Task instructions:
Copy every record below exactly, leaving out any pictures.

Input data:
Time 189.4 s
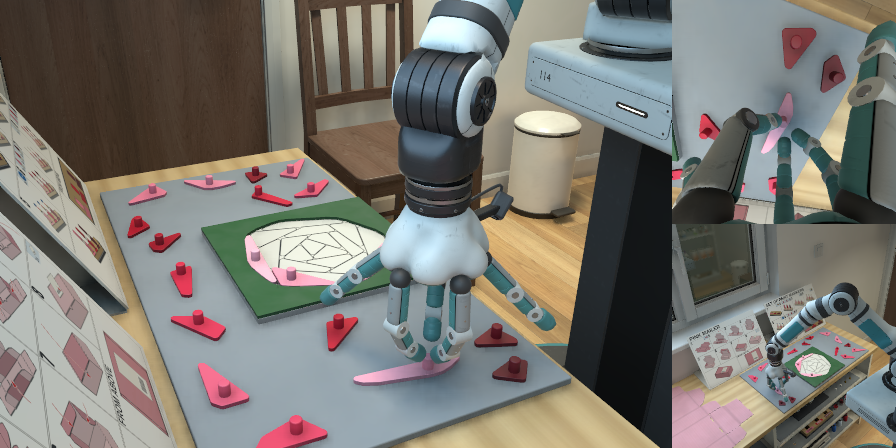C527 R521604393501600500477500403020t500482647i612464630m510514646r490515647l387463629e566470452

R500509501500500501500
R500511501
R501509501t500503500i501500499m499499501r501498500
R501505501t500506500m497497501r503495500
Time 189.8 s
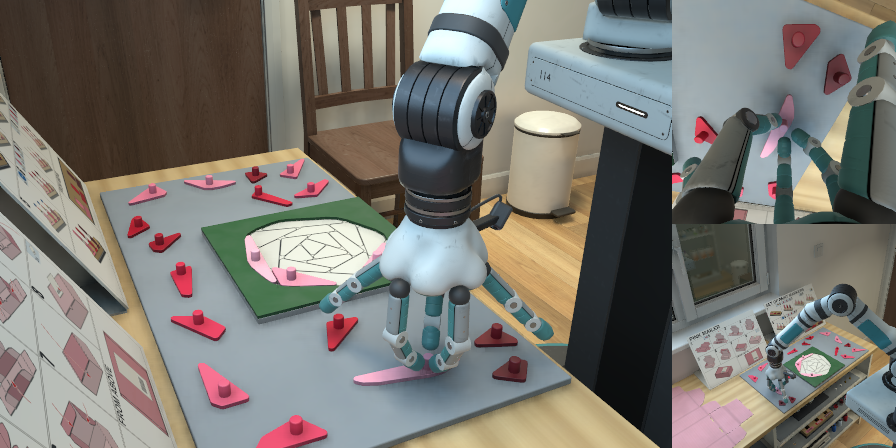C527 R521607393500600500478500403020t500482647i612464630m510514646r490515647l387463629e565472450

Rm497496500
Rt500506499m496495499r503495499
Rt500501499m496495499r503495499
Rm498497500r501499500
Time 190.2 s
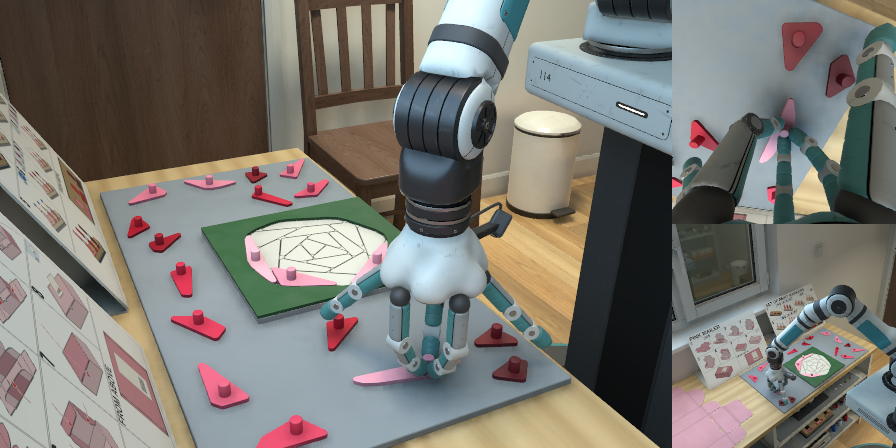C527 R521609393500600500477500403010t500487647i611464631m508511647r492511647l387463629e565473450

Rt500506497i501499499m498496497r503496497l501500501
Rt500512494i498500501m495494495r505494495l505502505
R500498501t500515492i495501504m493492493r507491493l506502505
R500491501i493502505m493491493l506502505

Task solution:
Time 189.4 s
C527 R521604393501600500477500403020t500482647i612464630m510514646r490515647l387463629e566470452

R500509501500500501500
R500511501
R501509501t500503500i501500499m499499501r501498500
R501505501t500506500m497497501r503495500
Time 189.8 s
C527 R521607393500600500478500403020t500482647i612464630m510514646r490515647l387463629e565472450

Rm497496500
Rt500506499m496495499r503495499
Rt500501499m496495499r503495499
Rm498497500r501499500
Time 190.2 s
C527 R521609393500600500477500403010t500487647i611464631m508511647r492511647l387463629e565473450

Rt500506497i501499499m498496497r503496497l501500501
Rt500512494i498500501m495494495r505494495l505502505
R500498501t500515492i495501504m493492493r507491493l506502505
R500491501i493502505m493491493l506502505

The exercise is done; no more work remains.